Que a crônica agrade a você e sua família.

Abraços,

Ronaldo







A NADADORA*




Sortuda. Ei, parabéns. Você merece. Frases que colho a caminho do pódio. Olhares, gesticulações. Gritos. A medalha que recebo logo que inclino a cabeça é a sexta na categoria profissional. Convido as amigas para uma comemoração. Comedida, a farra tem tempo certo para terminar. Porque o que eu curto é ficar com a família.


Toda vez que levo a medalha para casa tenho a sensação de ser uma impostora. De não ter merecido. Melhor, de ter arrancado de quem a desejou mais. O que sempre quero é poder nadar.
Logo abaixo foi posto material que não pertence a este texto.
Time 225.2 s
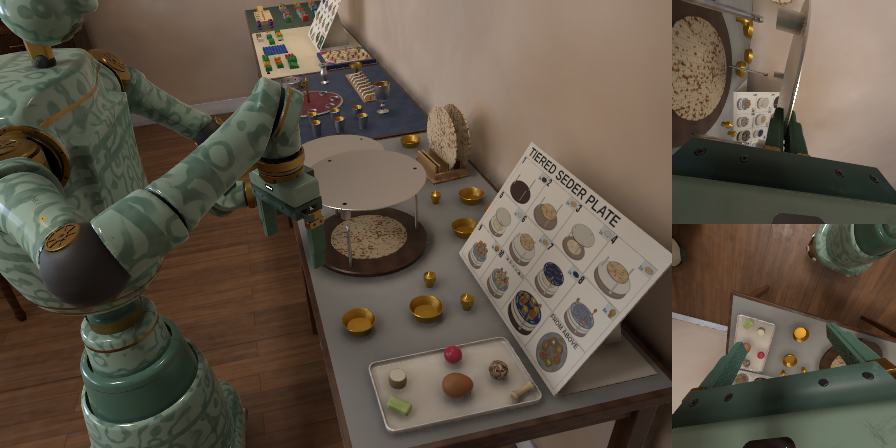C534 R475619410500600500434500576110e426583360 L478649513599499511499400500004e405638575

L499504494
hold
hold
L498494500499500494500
A relação com a piscina começou meio às avessas. A origem humilde me privou de aulas de natação na infância. O mar, eu achava lindo, mas para olhar. Nada de enfrentar ondas. Com 18 anos, tudo mudou. A paixão de mais de dois anos me traiu, e na festa de aniversário dele! Não durante a festa, pois eu estava lá. Foi depois, quando ele havia me deixado em casa. A dor aguda me forçou a sair da cidade, dar um tempo. Refugiei-me na casa de uma tia em Ubatuba. Tinha um quintal enorme, uma piscina. Ainda que não tivesse, o mar estaria bem à frente. Numa certa tarde, comecei a dar braçadas. E não consegui parar mais. Era com muita delicadeza que a tia me arrancava da água para comer, tomar banho e dormir.


O universo conspirou. Passeando no calçadão, a tia encontrou um primo. Nada menos que o treinador de natação no clube de Ubatuba. Ele ficou sabendo de meu interesse em ficar na cidade. Ofereceu uma vaga de ajudante. Em menos de uma semana, mudou de ideia e me convidou para me treinar, caso eu aceitasse. Aceitei, pois vivendo mais na água que o ajudando com os afazeres, não aceitar significaria ter que deixar o clube.


Nadava dez ou doze horas por dia. Aí incluindo os alongamentos, treinos físicos. Odiava alongamento, exercícios fora da piscina. Ia obrigada. Um ano depois, estava participando de torneios. Sempre em terceiro lugar, no começo. Levei um susto da primeira vez que cheguei em terceiro. É tão exprimido o tempo e a distância tão apertada, que você só sabe se ganhou quando toca na extremidade da piscina e levanta a cabeça. Nas chegadas em primeiro lugar, o espanto não foi menor.


Profissionalizei-me. Ganhei um emprego raro. E, sobretudo, superei o trauma da traição. Estou super satisfeita na vida afetiva. Meu namorado também nada. O duro é quando, por causa dos torneios, ficamos a quilômetros de distância um do outro.